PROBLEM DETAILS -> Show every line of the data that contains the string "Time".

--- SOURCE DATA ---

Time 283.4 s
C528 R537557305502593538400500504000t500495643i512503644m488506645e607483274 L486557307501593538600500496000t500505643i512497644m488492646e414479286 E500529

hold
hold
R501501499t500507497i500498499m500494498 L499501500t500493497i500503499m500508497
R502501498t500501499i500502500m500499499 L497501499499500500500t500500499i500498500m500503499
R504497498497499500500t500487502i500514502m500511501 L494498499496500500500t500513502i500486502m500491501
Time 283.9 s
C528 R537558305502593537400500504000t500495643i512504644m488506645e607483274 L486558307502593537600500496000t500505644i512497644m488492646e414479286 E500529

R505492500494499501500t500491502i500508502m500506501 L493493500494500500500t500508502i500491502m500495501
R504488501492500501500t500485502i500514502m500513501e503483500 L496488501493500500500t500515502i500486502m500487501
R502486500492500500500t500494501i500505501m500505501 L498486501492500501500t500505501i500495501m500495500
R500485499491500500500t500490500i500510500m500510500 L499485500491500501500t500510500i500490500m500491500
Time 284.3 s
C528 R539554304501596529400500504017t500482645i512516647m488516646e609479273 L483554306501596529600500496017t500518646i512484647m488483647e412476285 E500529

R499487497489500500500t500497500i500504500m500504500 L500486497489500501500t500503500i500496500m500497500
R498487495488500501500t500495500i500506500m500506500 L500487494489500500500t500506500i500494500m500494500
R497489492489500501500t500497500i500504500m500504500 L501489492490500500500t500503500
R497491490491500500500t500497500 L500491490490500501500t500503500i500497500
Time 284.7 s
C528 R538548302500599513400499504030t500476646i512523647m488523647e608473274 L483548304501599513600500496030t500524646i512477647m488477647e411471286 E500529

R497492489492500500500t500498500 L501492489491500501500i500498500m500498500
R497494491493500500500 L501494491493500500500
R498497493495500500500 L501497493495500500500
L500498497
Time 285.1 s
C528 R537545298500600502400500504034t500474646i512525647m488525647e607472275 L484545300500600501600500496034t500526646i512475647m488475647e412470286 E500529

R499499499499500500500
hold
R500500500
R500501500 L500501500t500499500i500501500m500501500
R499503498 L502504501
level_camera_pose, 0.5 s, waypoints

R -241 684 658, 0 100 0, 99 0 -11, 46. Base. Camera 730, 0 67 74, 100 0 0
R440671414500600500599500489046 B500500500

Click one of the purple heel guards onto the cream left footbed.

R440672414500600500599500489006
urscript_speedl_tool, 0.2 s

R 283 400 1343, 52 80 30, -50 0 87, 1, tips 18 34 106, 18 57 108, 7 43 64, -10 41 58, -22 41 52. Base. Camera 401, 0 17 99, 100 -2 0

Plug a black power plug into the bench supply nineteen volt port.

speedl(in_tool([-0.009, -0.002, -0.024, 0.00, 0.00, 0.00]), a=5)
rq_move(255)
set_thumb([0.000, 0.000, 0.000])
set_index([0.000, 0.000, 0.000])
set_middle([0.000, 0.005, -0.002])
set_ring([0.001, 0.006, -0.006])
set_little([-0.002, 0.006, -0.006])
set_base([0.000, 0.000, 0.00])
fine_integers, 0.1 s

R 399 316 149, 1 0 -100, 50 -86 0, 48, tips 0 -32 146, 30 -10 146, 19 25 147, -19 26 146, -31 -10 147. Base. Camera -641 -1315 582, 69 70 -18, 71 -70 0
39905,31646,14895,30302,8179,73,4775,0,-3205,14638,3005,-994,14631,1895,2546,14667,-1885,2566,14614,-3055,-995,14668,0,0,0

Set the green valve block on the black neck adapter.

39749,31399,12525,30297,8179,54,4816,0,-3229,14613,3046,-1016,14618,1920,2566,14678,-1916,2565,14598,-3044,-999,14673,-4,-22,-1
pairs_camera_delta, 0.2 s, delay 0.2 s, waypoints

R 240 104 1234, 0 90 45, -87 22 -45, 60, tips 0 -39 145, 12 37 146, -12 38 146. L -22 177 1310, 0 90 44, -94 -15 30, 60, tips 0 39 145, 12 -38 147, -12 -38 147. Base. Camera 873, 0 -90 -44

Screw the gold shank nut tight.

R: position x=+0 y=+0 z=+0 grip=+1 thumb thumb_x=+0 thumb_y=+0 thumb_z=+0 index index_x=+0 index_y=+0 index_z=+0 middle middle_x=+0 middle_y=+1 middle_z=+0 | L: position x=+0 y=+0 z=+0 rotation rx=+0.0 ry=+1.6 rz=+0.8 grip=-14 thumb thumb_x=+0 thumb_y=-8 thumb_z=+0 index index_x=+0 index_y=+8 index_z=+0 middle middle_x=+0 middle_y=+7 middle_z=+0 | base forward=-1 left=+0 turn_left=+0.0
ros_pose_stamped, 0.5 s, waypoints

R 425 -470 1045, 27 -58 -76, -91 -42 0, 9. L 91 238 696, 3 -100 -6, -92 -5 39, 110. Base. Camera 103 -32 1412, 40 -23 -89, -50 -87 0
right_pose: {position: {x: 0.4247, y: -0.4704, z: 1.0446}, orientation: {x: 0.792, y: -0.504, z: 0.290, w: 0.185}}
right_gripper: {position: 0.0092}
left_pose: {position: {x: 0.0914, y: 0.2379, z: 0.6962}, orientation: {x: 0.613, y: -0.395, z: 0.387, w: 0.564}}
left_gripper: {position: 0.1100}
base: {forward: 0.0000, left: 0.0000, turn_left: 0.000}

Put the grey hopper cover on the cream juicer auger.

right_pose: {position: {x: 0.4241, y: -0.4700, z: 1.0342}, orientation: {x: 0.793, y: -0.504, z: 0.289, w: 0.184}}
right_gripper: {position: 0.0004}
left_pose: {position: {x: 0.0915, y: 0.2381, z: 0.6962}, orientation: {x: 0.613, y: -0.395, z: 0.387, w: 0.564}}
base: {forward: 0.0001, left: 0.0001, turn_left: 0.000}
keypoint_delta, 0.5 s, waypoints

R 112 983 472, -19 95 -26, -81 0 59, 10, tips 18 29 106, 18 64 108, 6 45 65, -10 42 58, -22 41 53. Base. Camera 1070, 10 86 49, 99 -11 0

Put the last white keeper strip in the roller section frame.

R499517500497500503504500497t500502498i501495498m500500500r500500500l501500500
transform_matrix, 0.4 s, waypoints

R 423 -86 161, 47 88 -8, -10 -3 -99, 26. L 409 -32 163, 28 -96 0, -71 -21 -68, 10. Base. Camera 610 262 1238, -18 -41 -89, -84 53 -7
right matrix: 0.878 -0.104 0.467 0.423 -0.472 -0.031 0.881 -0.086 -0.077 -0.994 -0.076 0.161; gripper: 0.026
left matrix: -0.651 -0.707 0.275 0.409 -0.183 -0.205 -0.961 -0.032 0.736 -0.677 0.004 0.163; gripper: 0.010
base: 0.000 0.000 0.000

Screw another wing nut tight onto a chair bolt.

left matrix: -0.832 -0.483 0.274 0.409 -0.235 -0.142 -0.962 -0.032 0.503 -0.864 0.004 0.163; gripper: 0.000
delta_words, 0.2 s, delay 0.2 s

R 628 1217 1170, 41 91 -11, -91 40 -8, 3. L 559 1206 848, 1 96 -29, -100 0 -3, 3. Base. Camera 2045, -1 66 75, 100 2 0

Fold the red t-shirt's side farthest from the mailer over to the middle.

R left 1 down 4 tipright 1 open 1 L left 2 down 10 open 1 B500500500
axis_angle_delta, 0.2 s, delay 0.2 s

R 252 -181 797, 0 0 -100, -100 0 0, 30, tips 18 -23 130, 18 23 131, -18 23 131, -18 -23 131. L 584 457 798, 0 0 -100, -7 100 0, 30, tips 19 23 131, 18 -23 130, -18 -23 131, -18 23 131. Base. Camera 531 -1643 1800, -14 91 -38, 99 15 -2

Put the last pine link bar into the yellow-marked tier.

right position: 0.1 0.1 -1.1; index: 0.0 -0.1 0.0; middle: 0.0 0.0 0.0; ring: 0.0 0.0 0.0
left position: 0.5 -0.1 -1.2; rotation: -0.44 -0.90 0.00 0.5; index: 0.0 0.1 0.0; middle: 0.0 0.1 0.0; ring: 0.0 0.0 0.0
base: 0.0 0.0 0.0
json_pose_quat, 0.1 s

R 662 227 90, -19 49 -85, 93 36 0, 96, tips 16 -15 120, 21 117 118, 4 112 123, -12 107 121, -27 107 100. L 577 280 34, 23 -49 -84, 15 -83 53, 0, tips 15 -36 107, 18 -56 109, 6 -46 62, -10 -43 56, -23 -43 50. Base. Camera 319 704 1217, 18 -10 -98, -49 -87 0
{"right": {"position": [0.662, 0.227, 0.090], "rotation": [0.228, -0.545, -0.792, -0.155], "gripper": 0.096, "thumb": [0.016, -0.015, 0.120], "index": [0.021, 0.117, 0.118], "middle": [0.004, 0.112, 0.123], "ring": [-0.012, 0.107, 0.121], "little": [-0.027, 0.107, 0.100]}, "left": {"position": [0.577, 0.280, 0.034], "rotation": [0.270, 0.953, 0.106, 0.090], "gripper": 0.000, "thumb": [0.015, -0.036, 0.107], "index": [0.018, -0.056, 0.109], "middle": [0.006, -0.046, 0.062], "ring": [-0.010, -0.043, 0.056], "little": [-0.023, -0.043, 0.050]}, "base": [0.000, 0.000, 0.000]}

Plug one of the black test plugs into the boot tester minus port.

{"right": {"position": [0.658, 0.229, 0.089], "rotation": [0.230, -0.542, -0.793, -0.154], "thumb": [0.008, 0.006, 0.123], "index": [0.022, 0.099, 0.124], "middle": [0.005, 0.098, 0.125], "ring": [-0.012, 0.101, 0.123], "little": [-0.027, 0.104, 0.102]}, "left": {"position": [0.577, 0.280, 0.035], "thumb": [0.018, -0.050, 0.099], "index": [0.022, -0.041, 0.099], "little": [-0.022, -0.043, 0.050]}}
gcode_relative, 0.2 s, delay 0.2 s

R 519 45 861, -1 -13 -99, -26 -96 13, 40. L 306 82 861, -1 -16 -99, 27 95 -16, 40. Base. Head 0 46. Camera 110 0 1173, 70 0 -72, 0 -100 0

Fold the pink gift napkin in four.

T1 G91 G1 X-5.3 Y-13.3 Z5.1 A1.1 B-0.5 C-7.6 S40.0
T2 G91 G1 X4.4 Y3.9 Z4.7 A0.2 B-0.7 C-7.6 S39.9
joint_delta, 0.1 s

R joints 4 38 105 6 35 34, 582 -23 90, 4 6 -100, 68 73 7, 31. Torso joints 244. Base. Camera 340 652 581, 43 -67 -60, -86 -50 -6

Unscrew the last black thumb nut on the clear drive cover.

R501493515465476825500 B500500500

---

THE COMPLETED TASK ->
Time 283.4 s
Time 283.9 s
Time 284.3 s
Time 284.7 s
Time 285.1 s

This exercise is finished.